World

Veterans gather for D-Day commemorations

LONDON -- Veterans began gathering Thursday on the Normandy beaches -- some of them perhaps for the last time at such a major commemoration -- to mark the 70th anniversary of the D-Day landings of World War II, even as their political leaders grappled anew with the conflict's legacy of East-West division.

On June 6, 1944, almost 160,000 Allied troops crossed from England to storm five beaches in northern France for an invasion that turned the fortunes of war against Nazi Germany. The huge operation was billed as history's biggest amphibious assault.

Among British veterans of the landings, some 650 former military personnel planned Thursday to retrace their route aboard a British warship to attend a ceremony at the easternmost of the five beaches, which was code-named Sword. The others, from west to east, were known in military planning as Utah, Omaha, Gold and Juno. U.S. troops landed at Utah and Omaha beaches.

At a time when American attention has been focused

on the fate of a single soldier captured in Afghanistan, the commemoration is likely to recall the vast scale and the huge, human odds at play during D-Day.

"It was a killing field," Harry Billinge, an 88-year-old British veteran, told the BBC, "I hope they will not forget the poor devils that died here."

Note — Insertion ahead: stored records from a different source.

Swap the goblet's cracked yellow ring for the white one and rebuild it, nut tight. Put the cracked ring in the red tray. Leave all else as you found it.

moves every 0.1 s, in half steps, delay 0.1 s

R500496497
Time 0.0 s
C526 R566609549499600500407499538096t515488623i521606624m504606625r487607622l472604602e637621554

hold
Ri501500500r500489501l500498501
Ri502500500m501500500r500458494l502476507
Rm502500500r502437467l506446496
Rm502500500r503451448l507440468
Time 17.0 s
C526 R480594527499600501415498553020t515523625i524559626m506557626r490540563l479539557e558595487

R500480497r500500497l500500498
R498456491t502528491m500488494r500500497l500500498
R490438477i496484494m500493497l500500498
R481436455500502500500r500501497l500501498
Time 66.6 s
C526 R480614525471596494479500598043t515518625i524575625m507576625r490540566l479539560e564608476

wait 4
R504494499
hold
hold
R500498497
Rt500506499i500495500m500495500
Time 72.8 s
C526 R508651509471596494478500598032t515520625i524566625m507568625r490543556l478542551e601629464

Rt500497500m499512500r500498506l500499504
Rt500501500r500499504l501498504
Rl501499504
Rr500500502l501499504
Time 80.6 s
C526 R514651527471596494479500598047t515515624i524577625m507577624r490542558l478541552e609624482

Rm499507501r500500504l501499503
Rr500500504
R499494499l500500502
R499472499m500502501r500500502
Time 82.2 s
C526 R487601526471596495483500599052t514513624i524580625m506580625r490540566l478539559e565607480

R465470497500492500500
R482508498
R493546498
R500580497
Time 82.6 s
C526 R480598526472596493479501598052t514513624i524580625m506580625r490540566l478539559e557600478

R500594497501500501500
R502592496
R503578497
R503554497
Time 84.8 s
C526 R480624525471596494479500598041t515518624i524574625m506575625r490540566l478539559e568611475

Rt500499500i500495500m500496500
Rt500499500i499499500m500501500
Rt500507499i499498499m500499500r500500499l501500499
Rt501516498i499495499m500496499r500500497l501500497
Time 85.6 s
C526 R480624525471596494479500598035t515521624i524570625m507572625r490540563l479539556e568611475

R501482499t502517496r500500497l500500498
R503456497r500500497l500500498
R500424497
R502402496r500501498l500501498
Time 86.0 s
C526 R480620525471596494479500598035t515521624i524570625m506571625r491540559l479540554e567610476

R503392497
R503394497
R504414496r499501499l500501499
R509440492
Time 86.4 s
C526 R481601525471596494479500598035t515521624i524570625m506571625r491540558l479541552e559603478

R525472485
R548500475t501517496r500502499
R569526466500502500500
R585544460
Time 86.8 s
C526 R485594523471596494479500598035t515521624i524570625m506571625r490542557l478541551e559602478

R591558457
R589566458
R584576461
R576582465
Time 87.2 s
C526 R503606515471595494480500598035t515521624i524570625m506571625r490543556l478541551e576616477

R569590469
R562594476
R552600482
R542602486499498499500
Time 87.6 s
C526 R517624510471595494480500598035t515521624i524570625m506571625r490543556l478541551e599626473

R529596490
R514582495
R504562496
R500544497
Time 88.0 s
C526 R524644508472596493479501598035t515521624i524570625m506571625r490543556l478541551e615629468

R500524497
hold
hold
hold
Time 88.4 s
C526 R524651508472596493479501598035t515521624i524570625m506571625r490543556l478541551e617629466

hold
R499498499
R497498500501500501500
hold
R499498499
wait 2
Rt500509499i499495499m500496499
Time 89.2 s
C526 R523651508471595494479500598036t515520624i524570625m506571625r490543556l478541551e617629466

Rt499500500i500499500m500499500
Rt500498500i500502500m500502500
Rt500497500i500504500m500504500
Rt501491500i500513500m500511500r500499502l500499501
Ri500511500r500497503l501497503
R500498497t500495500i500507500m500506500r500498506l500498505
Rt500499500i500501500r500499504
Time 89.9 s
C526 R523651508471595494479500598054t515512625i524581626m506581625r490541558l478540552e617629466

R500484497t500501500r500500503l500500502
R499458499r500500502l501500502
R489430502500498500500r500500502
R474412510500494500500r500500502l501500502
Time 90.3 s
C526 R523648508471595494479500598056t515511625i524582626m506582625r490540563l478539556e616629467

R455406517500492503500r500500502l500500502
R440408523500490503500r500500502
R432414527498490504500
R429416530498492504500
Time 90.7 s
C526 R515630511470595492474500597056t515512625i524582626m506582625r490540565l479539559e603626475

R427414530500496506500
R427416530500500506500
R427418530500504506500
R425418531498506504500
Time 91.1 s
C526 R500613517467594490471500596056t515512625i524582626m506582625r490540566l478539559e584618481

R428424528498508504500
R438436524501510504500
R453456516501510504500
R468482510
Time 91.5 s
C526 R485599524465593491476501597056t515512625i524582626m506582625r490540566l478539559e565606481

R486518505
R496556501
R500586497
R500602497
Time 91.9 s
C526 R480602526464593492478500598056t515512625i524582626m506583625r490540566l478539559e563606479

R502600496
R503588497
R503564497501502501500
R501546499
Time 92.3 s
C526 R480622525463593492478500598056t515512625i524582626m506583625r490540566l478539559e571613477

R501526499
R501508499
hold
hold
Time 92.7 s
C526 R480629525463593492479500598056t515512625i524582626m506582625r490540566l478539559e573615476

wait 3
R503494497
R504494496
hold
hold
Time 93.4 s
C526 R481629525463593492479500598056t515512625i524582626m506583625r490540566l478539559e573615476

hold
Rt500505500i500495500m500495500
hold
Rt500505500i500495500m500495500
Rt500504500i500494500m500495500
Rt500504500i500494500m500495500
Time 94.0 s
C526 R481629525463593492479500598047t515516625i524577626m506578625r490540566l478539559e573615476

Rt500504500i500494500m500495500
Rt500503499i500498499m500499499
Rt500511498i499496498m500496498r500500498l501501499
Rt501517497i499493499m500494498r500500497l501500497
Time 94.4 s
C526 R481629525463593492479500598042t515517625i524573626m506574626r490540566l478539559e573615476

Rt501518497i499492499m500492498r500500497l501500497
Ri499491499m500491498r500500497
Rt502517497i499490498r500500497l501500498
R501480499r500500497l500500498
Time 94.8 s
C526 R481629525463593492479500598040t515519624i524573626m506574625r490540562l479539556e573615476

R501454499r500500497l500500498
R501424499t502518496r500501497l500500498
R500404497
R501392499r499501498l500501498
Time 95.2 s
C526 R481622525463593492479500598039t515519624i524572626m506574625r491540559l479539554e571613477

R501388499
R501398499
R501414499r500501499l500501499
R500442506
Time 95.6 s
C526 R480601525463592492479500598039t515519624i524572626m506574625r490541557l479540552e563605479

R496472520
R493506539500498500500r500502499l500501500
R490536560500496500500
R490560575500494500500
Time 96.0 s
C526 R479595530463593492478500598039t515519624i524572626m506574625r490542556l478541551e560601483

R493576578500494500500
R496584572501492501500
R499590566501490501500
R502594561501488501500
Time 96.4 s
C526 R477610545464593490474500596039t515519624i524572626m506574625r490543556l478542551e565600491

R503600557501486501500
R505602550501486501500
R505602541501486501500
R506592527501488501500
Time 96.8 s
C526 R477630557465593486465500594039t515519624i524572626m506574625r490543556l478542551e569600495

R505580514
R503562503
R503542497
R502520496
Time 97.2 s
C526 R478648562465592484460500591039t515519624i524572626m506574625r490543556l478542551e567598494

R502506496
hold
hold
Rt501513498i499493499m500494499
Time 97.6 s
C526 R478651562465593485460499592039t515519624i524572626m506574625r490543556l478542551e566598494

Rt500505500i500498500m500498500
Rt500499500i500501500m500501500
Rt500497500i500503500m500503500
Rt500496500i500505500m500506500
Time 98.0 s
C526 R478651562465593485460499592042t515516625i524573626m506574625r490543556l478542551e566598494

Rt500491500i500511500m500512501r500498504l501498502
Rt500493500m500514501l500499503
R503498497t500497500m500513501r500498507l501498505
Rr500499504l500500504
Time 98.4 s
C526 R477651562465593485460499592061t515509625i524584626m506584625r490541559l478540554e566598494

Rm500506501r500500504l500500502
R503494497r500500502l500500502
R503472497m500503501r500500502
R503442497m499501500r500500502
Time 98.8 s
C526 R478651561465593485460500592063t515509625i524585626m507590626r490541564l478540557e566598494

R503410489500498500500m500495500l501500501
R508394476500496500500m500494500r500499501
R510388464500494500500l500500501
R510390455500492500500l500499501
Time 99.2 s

Thousands of U.S., Canadian, British and German soldiers died as the Allied forces established the crucial bridgehead that began Operation Overlord -- the invasion of northwestern Europe as the Soviet Red Army pushed on Berlin from the east. French civilians also sustained heavy losses.

The defeat of Nazism led to Europe's division into hostile ideological camps, and to the Cold War -- the rivalry between Moscow and Washington that many analysts depict as having been revived by the crisis in Ukraine.

World leaders set to attend the 70th anniversary celebrations Friday include President Barack Obama, Chancellor Angela Merkel of Germany, President Vladimir V. Putin of Russia and Queen Elizabeth II of Britain alongside the country's prime minister, David Cameron.

While some Western leaders, including Cameron, Merkel and President Francois Hollande of France, have scheduled meetings with Putin during the anniversary, there is no immediate plan for Obama to meet the Russian leader.

On Wednesday, Putin offered to meet Obama during the celebrations, which began Thursday evening with a series of dinners in France. "There is no reason to think President Obama does not want to talk to the Russian president," Putin said. "It's his choice. I am ready for dialogue."

Hollande will shuttle between encounters Thursday evening with the U.S. and Russian leaders in Paris, holding separate dinners with each of them, French officials have said. Hollande also plans to try to broker a first encounter between Putin and Ukraine's president-elect, Petro O. Poroshenko.

Obama, visiting Europe this week, has been seeking to persuade allies in Central and Eastern Europe that the United States is being tough enough with Russia over its activities in Ukraine, where pro-Russian separatists are fighting government forces in the east and Moscow has annexed Crimea in the south.

Obama has also been trying to convince Western allies, most of which have powerful economic bonds with Moscow, to maintain pressure on Russia over the Ukraine crisis.

On Friday, the showcase international event grouping some 18 foreign leaders is scheduled to be held on landing beach Sword near the Normandy village of Ouistreham at its eastern extremity.

The dignitaries are to lunch nearby at the 18th-century Chateau de Benouville, a few miles from the beach. During the war, the building was used as a maternity hospital whose director, Lea Vion, achieved renown for sheltering downed Allied aircrews and supporting the French Resistance.

On Thursday, Prince Charles of Britain joined veterans in the same area, where, in 1944, paratroopers landed from low-flying gliders hours before the D-Day amphibious landings to capture Pegasus Bridge on the Orne River and thus protect British troops who came ashore at Sword Beach.